In 1908 from May until October, a grandiose event was taking place in Prague on the occasion of the 60th anniversary of the reign of Emperor Franz Joseph I: the Jubilee Exhibition of the Chamber of Commerce and Trade. At the exhibition, the Czech lands presented themselves as the industrial heart of the monarchy. After all, Czech territory boasted, for example, the largest sugar refinery, distillery, and machine works anywhere in Austria-Hungary, as well as the largest mill or coal mine. However, the organisers and visitors paid even greater attention to cultural events including music. Various musical productions were taking place each day at Prague’s Exhibition Grounds both indoors and outdoors. The generous scale of the exhibition remains impressive to this day. For example, an enormous concert pavilion was built at the Prague Exhibition Grounds (it was demolished after the exhibition). The opening concert took place there on 25 May 1908 with works by Ludwig van Beethoven, Richard Wagner, and Bedřich Smetana. Gustav Mahler conducted the Exhibition Orchestra consisting of players from the Czech Philharmonic and the New German Theatre. Then on 19 September 1908 at the same venue with the same orchestra, this time expanded to 100 players, Mahler gave the world premiere of his Seventh Symphony.

It was not by chance that Gustav Mahler (1860–1911) gave the first performance of his Symphony No. 7 in Prague. A native of Kaliště, a little Czech village near Humpolec, he had strong personal and professional ties to the Czech lands. Now in 1908 he was coming to Prague as a world-famous artist—a conductor and a composer. He was exceptionally predisposed for those activities, but he was always so consumed by each of them that he was unable to devote himself to both at the same time. As a composer, he did not have to deal with the operational issues that weighed upon him in the conducting profession, which usually involved the position of director of an opera house. However, devoting himself exclusively to composing probably would not have been right for him either. He had become increasingly aware of “the need for practical activity as a counterweight to the tremendous inner turmoil felt while composing.” On the other hand, he had less time for composing than he would have liked; he had become a summer holiday composer. Two years before his death, he mentioned this characteristically in a letter at the end of the summer: “Sadly, summer holiday is coming to an end, so I am in an annoying situation—as usual, once again this time—still out of breath, I have to leave my paper behind, return to the city and go to work. I guess that is my destiny.” Mahler implemented his standard model of spending his summers working beside Alpine lakes in 1893, and he maintained that routine for the rest of his life. First, he made visits to Attersee in Upper Austria, then from 1900 he went to Wörthersee in Carinthia.

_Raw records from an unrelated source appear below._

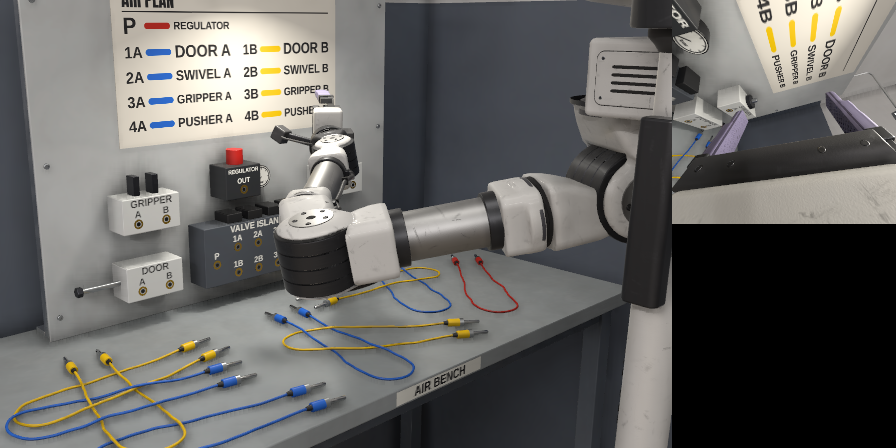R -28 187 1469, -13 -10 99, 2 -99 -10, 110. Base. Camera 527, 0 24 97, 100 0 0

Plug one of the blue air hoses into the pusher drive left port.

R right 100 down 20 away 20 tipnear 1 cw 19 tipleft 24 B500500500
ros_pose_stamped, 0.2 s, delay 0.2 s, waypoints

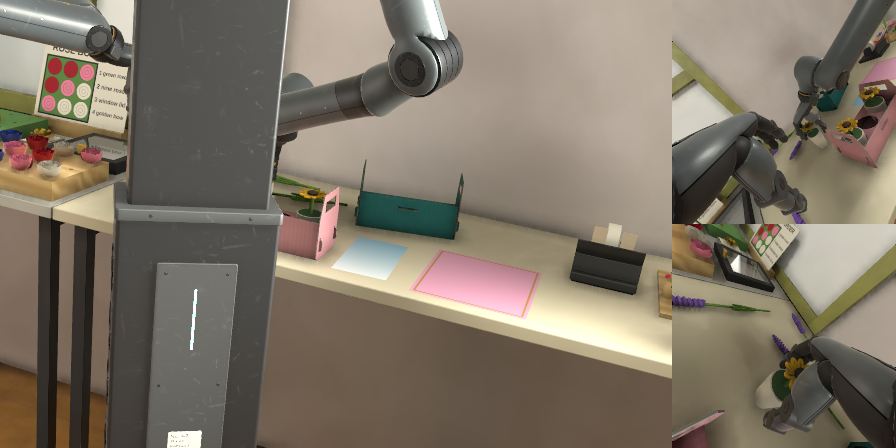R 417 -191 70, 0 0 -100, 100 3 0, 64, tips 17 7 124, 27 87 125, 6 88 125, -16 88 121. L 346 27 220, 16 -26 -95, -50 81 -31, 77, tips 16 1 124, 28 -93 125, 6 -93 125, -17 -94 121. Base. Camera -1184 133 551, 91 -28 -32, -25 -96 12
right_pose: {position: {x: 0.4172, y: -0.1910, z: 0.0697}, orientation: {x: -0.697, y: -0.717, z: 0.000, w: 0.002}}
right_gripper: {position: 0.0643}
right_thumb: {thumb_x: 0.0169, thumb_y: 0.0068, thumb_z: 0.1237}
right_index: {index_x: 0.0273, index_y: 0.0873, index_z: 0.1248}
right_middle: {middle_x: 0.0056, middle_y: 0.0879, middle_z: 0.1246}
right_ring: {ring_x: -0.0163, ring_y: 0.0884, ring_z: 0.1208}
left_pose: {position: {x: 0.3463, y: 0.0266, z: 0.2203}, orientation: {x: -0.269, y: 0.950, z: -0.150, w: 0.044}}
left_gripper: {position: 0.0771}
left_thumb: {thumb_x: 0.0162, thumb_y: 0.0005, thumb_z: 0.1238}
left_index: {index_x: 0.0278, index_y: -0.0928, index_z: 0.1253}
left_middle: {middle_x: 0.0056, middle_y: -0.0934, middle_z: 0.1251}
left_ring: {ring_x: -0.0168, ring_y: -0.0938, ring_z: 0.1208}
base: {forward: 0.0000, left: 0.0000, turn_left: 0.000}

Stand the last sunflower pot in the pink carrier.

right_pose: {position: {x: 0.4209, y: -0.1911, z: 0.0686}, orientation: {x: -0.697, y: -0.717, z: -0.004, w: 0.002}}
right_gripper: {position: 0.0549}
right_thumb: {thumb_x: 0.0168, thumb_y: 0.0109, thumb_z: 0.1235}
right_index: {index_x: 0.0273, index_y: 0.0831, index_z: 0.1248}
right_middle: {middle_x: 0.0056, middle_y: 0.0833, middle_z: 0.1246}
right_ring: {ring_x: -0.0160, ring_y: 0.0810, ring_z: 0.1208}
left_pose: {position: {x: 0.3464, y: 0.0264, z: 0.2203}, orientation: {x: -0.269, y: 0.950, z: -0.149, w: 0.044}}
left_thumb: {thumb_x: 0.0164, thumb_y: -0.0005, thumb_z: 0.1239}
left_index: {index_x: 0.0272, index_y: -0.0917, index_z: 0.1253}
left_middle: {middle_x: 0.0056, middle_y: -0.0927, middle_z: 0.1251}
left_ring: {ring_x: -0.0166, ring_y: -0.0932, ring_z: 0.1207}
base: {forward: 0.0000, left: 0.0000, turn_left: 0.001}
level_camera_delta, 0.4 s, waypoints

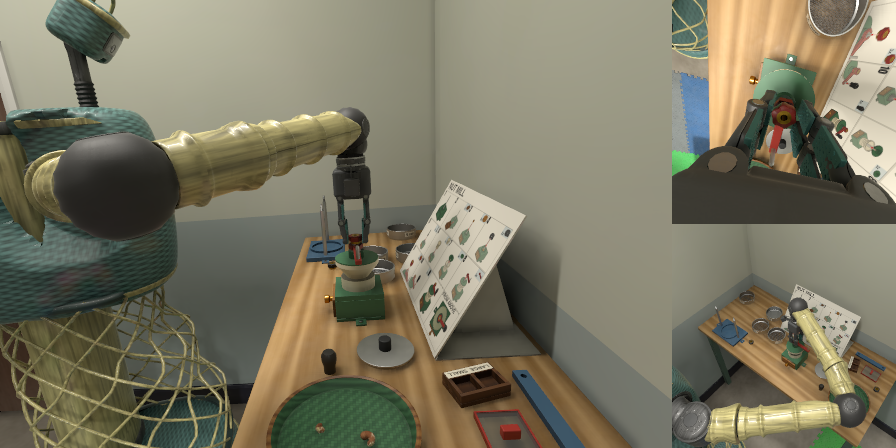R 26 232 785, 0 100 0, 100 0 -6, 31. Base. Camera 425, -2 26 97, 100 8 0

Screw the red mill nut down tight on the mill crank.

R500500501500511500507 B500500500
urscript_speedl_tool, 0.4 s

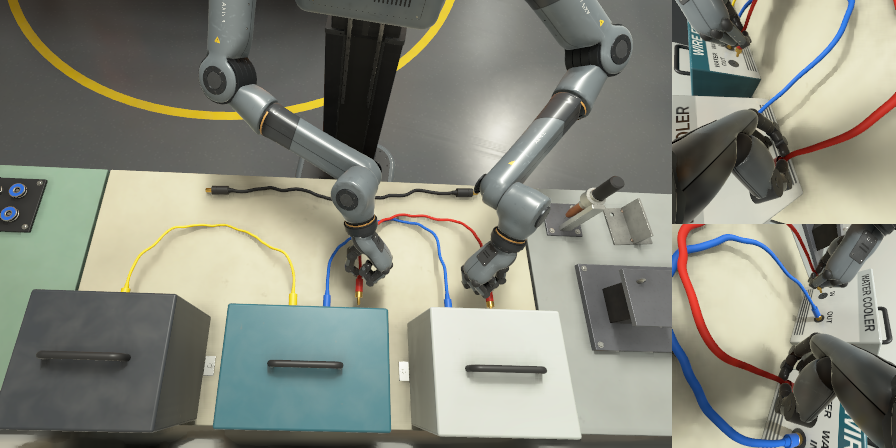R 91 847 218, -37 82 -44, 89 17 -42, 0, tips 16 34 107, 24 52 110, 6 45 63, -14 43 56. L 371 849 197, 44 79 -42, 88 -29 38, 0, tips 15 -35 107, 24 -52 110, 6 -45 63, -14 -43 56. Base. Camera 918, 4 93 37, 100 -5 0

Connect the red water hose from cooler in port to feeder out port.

Of Gustav Mahler’s nine finished symphonies, the Symphony No. 7 in E minor (1904–1905) is usually regarded as the strangest and most mysterious. In its five movements, the composer ventures into the mysterious and frightening world of the night, where reality confronts dreams, and where it is difficult to differentiate fact from delusions or sincerity from irony. To express the alienation of mankind, the composer uses the most modern language with raw, merciless dissonances and unpredictable modulations. In addition, the Seventh is less unified than Mahler’s previous symphonies. Unusually, he wrote it in two phases. While Mahler was envisioning the conclusion of the Sixth Symphony in the summer of 1904, two more themes occurred to him, and at first, he just jotted them down, but right after having finished the Sixth, he made continuous sketches of two independent movements that he called “Nachtmusik” (“Night Music”). The next summer, he wanted to build upon the two already drafted movements, but it took a long time for him to find inspiration. Later, he reminisced about that summer in a letter to his wife Alma: “For 14 days I was suffering to the point of dejection, as you surely recall, until I returned to the Dolomites! There, the same thing repeated itself, and finally I gave up and returned home, convinced that the summer was wasted. In Krumpendorf […] I got into a boat to be ferried to the other side of the water. Upon the first stroke of the oars, the theme occurred to me (or rather its rhythm and character) for the opening of the first movement—and in four weeks I had completely finished the first, third, and fifth movements.”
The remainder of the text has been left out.